Un “materialismo de la praxis” es una contradictio in adiecto. Cada uno de los dos términos niega al otro. Para la praxis no hay otra realidad que la que se está haciendo por su mediación, siendo lo real un proceso ininterrumpido de desarrollo; para el materialismo, la realidad preexiste a toda posible praxis. Para la primera, el Sujeto es un ente activo, práctico, y la Verdad corresponde a la acción encaminada a uniformar el Objeto con el Sujeto agente; para el segundo, la subjetividad es pura pasividad llamada a cumplir el rito de la adaequatio gnoseológica y política. El mundo en forma de mercancía no debe conocer otra realidad que la cantidad calculable y mensurable, valorizable y disponible. Las razones del espíritu y del alma son eo ipso percibidas como incompatibles y, además, potencialmente en rebelión respecto al «reino de la cantidad«, como lo llamaba René Guénon, y del mercadeo universal. Retomando algunas consideraciones de Pasolini, con los “espíritus verdaderamente, auténticamente religiosos” (a distinguir cuidadosamente de los «clericales«, muy a menudo amigos del status quo) existe «un enemigo común, identificable en el materialismo ateo y deshumanizante, que está precisamente en la base del neocapitalismo y que es la síntesis de todo aquello que es condenado por el Evangelio”.

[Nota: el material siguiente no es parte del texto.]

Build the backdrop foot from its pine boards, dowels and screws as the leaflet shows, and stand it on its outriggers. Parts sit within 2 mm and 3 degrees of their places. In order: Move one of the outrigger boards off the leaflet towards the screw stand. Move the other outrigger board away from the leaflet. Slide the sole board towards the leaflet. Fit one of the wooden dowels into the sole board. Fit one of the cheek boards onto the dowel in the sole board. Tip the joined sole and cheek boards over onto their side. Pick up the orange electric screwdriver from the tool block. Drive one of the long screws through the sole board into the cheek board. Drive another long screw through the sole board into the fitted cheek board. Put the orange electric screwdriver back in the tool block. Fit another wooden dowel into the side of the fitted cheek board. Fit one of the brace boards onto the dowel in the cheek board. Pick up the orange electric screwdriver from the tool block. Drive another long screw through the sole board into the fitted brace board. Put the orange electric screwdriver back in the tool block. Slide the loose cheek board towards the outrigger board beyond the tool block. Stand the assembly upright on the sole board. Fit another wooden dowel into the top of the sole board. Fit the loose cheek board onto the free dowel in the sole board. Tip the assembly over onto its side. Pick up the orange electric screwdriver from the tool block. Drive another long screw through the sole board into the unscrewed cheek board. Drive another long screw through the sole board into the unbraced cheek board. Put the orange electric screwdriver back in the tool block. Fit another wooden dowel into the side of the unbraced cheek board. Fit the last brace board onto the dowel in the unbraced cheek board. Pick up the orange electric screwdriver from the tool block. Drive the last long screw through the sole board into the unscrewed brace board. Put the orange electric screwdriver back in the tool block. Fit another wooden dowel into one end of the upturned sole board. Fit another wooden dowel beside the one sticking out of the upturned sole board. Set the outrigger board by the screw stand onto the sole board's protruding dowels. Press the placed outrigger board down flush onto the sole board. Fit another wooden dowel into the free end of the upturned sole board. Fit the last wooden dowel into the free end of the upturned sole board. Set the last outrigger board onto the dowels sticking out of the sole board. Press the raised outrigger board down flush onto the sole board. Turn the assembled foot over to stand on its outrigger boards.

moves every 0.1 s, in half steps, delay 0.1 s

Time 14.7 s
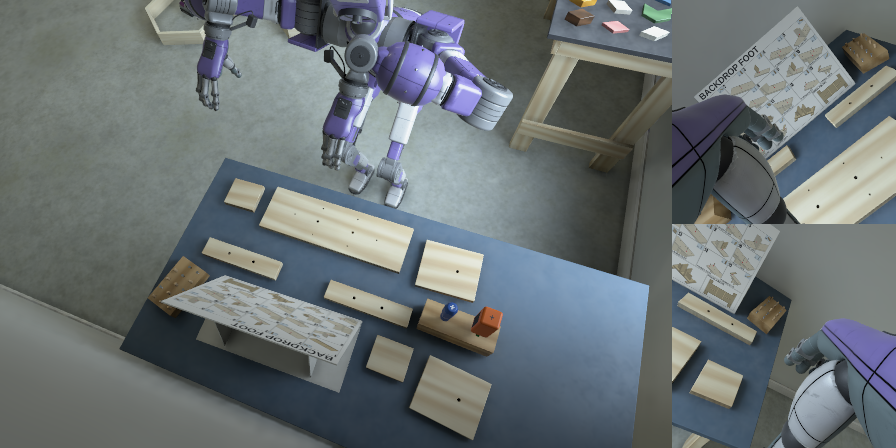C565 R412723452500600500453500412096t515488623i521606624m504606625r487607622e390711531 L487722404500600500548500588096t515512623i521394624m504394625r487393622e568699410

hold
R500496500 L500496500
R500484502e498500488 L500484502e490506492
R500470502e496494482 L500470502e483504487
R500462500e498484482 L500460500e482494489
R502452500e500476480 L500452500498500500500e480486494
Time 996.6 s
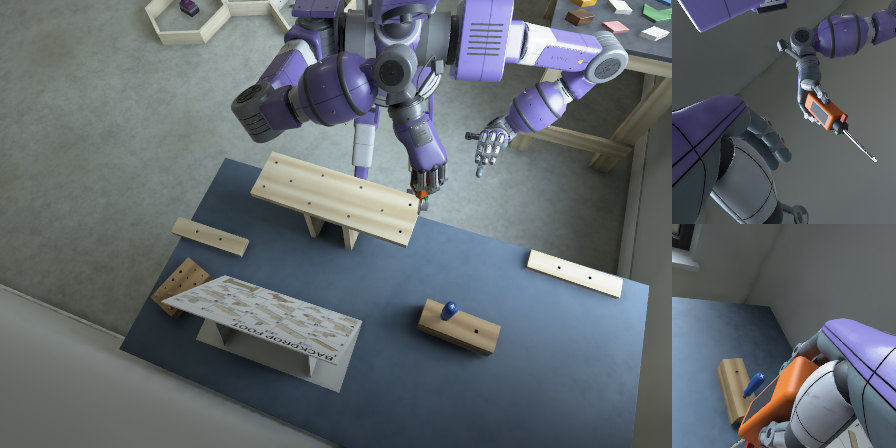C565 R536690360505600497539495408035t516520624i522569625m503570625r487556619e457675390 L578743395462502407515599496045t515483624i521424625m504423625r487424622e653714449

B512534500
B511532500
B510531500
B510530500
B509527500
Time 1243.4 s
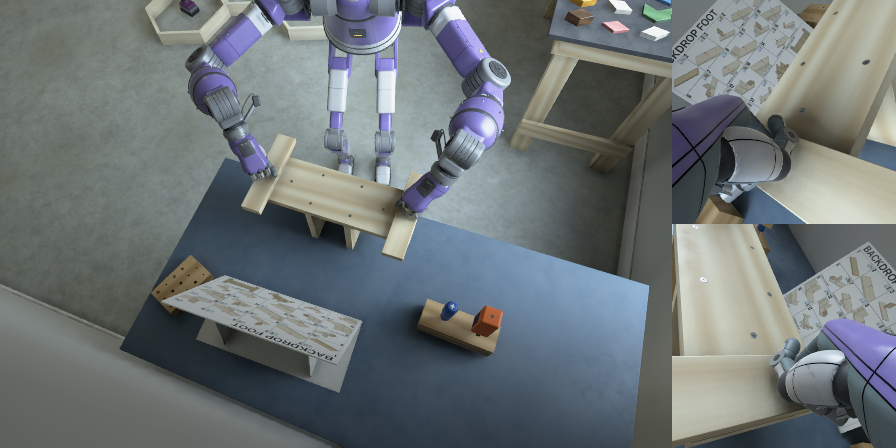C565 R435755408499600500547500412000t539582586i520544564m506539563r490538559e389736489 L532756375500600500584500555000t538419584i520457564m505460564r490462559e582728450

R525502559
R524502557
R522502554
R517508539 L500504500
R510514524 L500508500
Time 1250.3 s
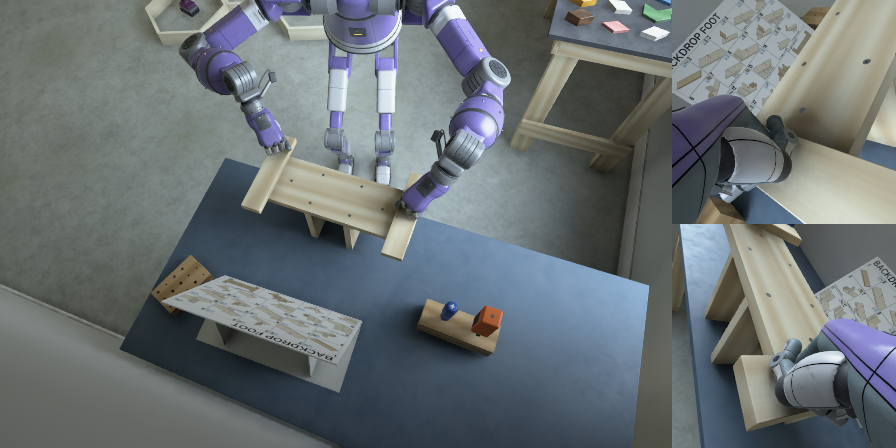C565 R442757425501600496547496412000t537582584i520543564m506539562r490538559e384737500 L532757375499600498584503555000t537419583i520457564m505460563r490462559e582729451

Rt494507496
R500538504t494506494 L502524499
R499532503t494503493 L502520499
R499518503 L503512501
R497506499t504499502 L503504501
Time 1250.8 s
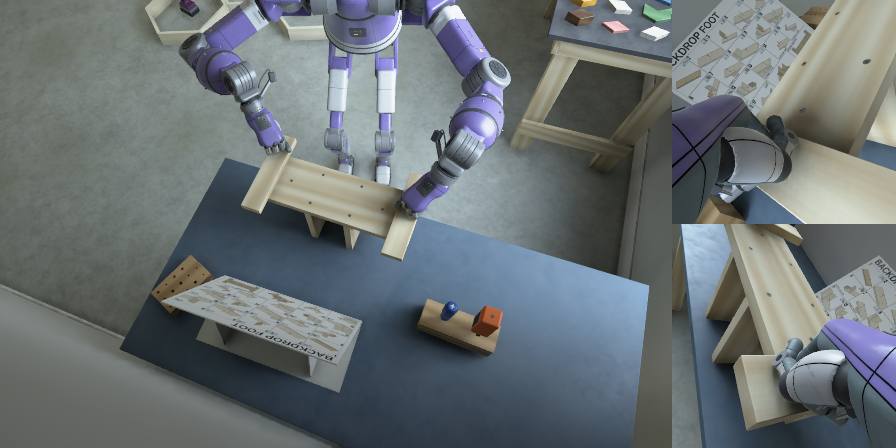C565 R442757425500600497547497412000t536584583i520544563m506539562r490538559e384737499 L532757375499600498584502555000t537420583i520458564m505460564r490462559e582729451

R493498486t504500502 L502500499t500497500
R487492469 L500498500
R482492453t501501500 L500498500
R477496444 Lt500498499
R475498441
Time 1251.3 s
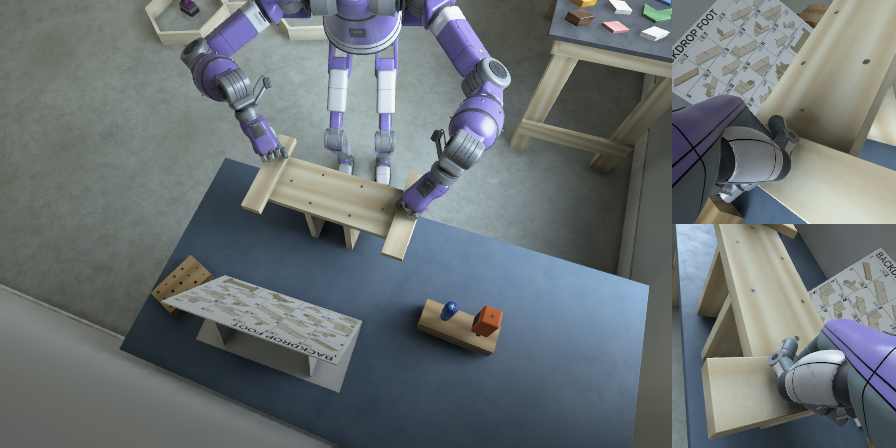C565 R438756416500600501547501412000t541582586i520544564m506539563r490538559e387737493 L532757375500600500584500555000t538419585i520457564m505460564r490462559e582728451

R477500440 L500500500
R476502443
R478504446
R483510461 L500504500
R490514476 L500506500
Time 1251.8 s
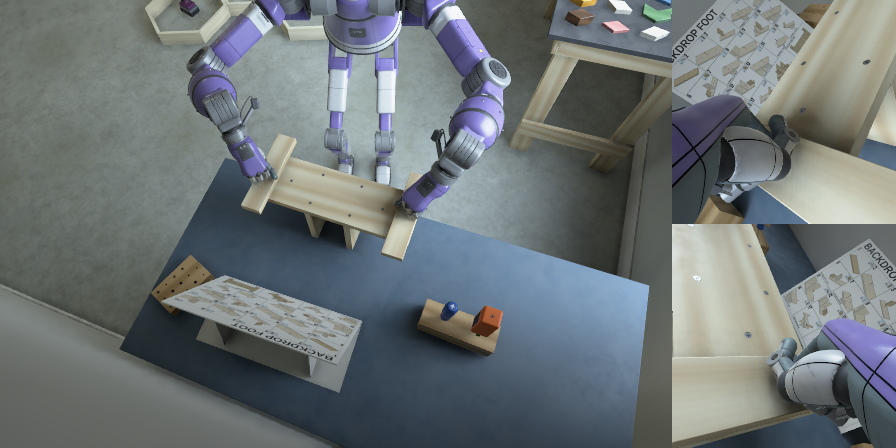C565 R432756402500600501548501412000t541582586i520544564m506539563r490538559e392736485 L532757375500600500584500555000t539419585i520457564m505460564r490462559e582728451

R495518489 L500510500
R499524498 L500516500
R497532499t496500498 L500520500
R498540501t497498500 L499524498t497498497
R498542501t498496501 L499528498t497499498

Como hemos mostrado en Essere senza Tempo (2010), el reino de la omnimercadización debe aniquilar todo futuro que no coincida con la eterna reproposición del presente completamente cosificado. Secularización de la originaria tensión escatológica religiosa, el progreso tecnocapitalista coincide, en realidad, con la deconstrucción de cualquier futuro distinto, liberado del control mortífero de la mercadización. El capitalismo, igual que unifica espacialmente al mundo bajo el signo del materialismo, lo unifica temporalmente bajo el signo del progreso. Como ha señalado Koselleck, la moderna concepción de la Historia en singular (Geschichte) –una invención exquisitamente iluminista– coincide, de hecho, con la idea de progreso, ya que la moderna temporalidad histórica está construida ella misma sobre la idea del avance progresivo hacia un futuro mejor que, ante su presencia, hace que parezcan imperfectos el presente y, con mayor razón, el pasado. Siguiendo la reconstrucción begriffsgeschichtlich (historia conceptual) de Koselleck, el concepto de Geschichte surge, a caballo entre el Setecientos y el Ochocientos, como ya incluye en su interior la Filosofía de la Historia. En otras palabras, el modo mismo en que hace pensar la historia como proceso que, acompasado por un sentido que se despliega según el orden del tiempo, discurre unidireccionalmente desde el pasado al futuro, coincide con la génesis de la Geschichtsphilosophie (Filosofía de la Historia). En particular, el concepto de Geschichte sería el fruto de un cuádruple movimiento de «linealización», de «singularización», de «futurización» y de «hipostatización» del plano ontológico de la historicidad.

El mismo avance acelerado hacia el futuro -identificado por Marx como la quintaesencia de la Modernidad capitalista- no sería otra cosa que una universalización ideológica de la fórmula de producción del capitalismo, en la que la secuencia progresivo-acelerada D1, D2, D3, D4, etc. , describe la concepción y el movimiento real de la sociedad en su conjunto, absorbida por los vórtices de un progreso acelerado que la somete a incesantes transformaciones y a continuas redefiniciones estructurales en aras de un crecimiento referido ante todo a la producción. La economía del beneficio viene por tanto a modelar la fisonomía “futuro-céntrica” de la época moderna: el principio fundamental de la economía tal como viene esbozado por Marx en los Grundrisse –“economía de tiempo (Ökonomie der Zeit), en esto se resuelve en última instancia toda economía”– se convierte en la columna vertebral de la Modernidad, ella misma fluidificada en una aceleración lineal que disuelve instantáneamente los momentos que se suceden cada vez más velozmente a lo largo de la línea del tiempo de la producción.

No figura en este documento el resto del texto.